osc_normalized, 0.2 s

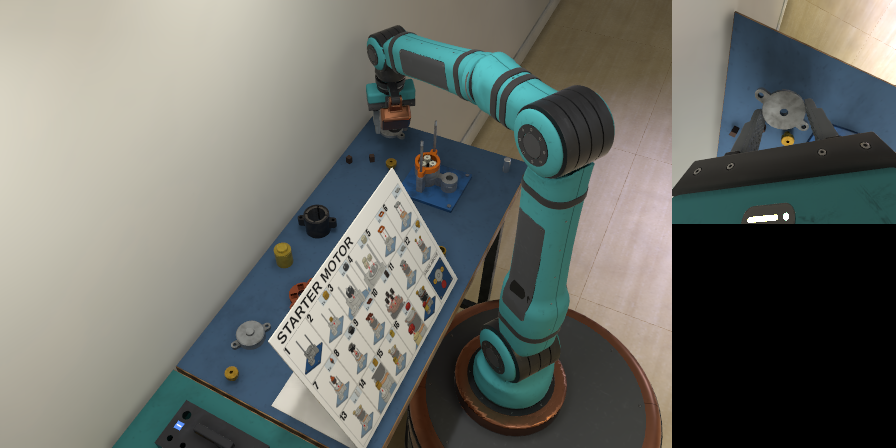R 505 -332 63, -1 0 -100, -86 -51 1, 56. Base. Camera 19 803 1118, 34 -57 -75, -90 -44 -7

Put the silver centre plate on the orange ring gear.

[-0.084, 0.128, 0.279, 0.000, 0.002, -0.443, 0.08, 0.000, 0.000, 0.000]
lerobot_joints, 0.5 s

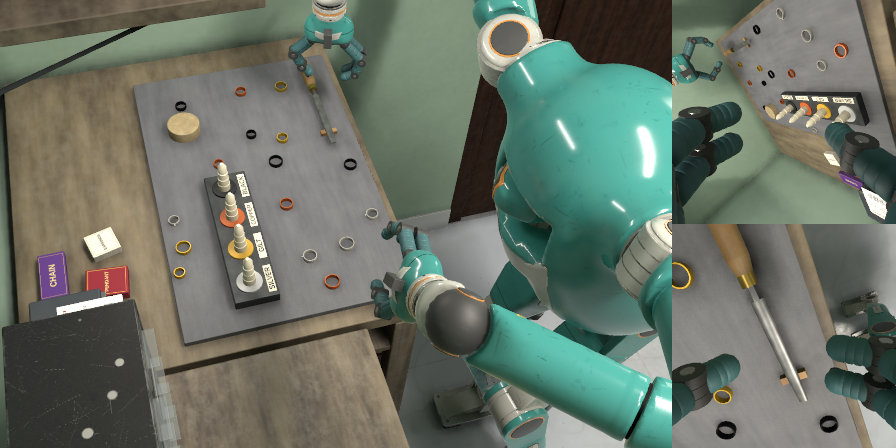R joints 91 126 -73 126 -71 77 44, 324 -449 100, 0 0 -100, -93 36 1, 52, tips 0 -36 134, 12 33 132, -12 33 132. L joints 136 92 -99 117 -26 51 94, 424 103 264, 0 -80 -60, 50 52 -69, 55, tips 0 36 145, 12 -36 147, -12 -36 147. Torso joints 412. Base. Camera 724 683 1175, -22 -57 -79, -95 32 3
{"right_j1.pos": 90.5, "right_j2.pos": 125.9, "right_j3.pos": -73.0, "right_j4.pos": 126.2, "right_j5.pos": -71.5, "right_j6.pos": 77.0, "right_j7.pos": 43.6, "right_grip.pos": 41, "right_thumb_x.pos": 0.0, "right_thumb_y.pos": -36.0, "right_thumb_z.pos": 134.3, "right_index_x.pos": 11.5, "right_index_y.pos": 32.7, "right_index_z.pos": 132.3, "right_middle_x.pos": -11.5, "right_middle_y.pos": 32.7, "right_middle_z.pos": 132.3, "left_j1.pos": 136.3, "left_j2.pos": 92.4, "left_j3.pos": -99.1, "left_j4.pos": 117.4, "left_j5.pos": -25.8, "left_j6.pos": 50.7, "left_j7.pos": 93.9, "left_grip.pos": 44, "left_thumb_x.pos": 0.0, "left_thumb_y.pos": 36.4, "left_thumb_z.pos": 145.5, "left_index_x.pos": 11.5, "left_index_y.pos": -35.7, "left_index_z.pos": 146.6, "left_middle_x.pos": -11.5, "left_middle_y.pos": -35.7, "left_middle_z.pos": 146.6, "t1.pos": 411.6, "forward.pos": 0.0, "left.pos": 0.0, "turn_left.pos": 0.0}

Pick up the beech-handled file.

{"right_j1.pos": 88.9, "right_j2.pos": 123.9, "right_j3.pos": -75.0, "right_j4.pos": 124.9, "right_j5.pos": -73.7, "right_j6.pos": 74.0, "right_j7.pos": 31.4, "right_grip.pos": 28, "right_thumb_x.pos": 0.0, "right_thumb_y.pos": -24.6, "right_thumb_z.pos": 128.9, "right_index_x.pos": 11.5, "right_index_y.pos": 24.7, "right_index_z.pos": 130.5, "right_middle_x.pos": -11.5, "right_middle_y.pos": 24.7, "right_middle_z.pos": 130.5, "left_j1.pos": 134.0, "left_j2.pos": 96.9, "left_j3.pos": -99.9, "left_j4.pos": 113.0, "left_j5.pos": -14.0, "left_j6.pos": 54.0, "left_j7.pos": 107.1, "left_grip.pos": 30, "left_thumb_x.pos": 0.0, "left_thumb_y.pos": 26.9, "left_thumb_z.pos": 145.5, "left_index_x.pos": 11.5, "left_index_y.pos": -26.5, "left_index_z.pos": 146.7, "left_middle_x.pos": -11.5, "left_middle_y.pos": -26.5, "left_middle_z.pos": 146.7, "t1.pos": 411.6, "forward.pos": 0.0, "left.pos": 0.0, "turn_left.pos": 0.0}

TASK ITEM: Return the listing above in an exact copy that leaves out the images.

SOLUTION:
osc_normalized, 0.2 s

R 505 -332 63, -1 0 -100, -86 -51 1, 56. Base. Camera 19 803 1118, 34 -57 -75, -90 -44 -7

Put the silver centre plate on the orange ring gear.

[-0.084, 0.128, 0.279, 0.000, 0.002, -0.443, 0.08, 0.000, 0.000, 0.000]
lerobot_joints, 0.5 s

R joints 91 126 -73 126 -71 77 44, 324 -449 100, 0 0 -100, -93 36 1, 52, tips 0 -36 134, 12 33 132, -12 33 132. L joints 136 92 -99 117 -26 51 94, 424 103 264, 0 -80 -60, 50 52 -69, 55, tips 0 36 145, 12 -36 147, -12 -36 147. Torso joints 412. Base. Camera 724 683 1175, -22 -57 -79, -95 32 3
{"right_j1.pos": 90.5, "right_j2.pos": 125.9, "right_j3.pos": -73.0, "right_j4.pos": 126.2, "right_j5.pos": -71.5, "right_j6.pos": 77.0, "right_j7.pos": 43.6, "right_grip.pos": 41, "right_thumb_x.pos": 0.0, "right_thumb_y.pos": -36.0, "right_thumb_z.pos": 134.3, "right_index_x.pos": 11.5, "right_index_y.pos": 32.7, "right_index_z.pos": 132.3, "right_middle_x.pos": -11.5, "right_middle_y.pos": 32.7, "right_middle_z.pos": 132.3, "left_j1.pos": 136.3, "left_j2.pos": 92.4, "left_j3.pos": -99.1, "left_j4.pos": 117.4, "left_j5.pos": -25.8, "left_j6.pos": 50.7, "left_j7.pos": 93.9, "left_grip.pos": 44, "left_thumb_x.pos": 0.0, "left_thumb_y.pos": 36.4, "left_thumb_z.pos": 145.5, "left_index_x.pos": 11.5, "left_index_y.pos": -35.7, "left_index_z.pos": 146.6, "left_middle_x.pos": -11.5, "left_middle_y.pos": -35.7, "left_middle_z.pos": 146.6, "t1.pos": 411.6, "forward.pos": 0.0, "left.pos": 0.0, "turn_left.pos": 0.0}

Pick up the beech-handled file.

{"right_j1.pos": 88.9, "right_j2.pos": 123.9, "right_j3.pos": -75.0, "right_j4.pos": 124.9, "right_j5.pos": -73.7, "right_j6.pos": 74.0, "right_j7.pos": 31.4, "right_grip.pos": 28, "right_thumb_x.pos": 0.0, "right_thumb_y.pos": -24.6, "right_thumb_z.pos": 128.9, "right_index_x.pos": 11.5, "right_index_y.pos": 24.7, "right_index_z.pos": 130.5, "right_middle_x.pos": -11.5, "right_middle_y.pos": 24.7, "right_middle_z.pos": 130.5, "left_j1.pos": 134.0, "left_j2.pos": 96.9, "left_j3.pos": -99.9, "left_j4.pos": 113.0, "left_j5.pos": -14.0, "left_j6.pos": 54.0, "left_j7.pos": 107.1, "left_grip.pos": 30, "left_thumb_x.pos": 0.0, "left_thumb_y.pos": 26.9, "left_thumb_z.pos": 145.5, "left_index_x.pos": 11.5, "left_index_y.pos": -26.5, "left_index_z.pos": 146.7, "left_middle_x.pos": -11.5, "left_middle_y.pos": -26.5, "left_middle_z.pos": 146.7, "t1.pos": 411.6, "forward.pos": 0.0, "left.pos": 0.0, "turn_left.pos": 0.0}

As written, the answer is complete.